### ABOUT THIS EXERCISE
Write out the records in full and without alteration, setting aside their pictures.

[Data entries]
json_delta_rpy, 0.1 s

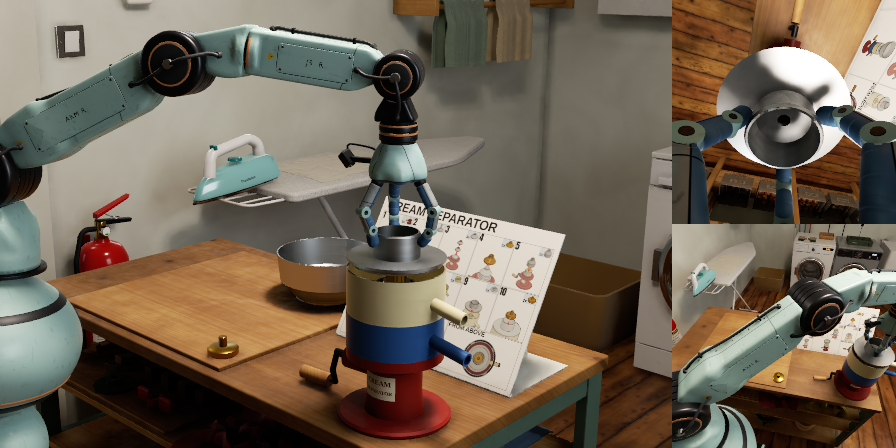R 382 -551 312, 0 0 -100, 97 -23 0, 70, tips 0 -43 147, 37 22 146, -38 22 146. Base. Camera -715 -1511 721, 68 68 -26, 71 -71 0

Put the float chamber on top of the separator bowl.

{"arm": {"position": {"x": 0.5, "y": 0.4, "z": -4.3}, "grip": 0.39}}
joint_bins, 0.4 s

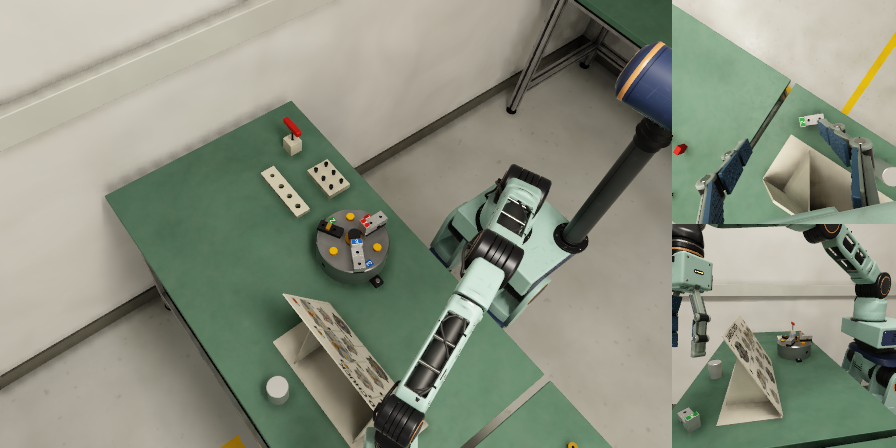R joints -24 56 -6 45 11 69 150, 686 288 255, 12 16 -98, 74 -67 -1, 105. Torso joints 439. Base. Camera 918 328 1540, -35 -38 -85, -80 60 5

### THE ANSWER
json_delta_rpy, 0.1 s

R 382 -551 312, 0 0 -100, 97 -23 0, 70, tips 0 -43 147, 37 22 146, -38 22 146. Base. Camera -715 -1511 721, 68 68 -26, 71 -71 0

Put the float chamber on top of the separator bowl.

{"arm": {"position": {"x": 0.5, "y": 0.4, "z": -4.3}, "grip": 0.39}}
joint_bins, 0.4 s

R joints -24 56 -6 45 11 69 150, 686 288 255, 12 16 -98, 74 -67 -1, 105. Torso joints 439. Base. Camera 918 328 1540, -35 -38 -85, -80 60 5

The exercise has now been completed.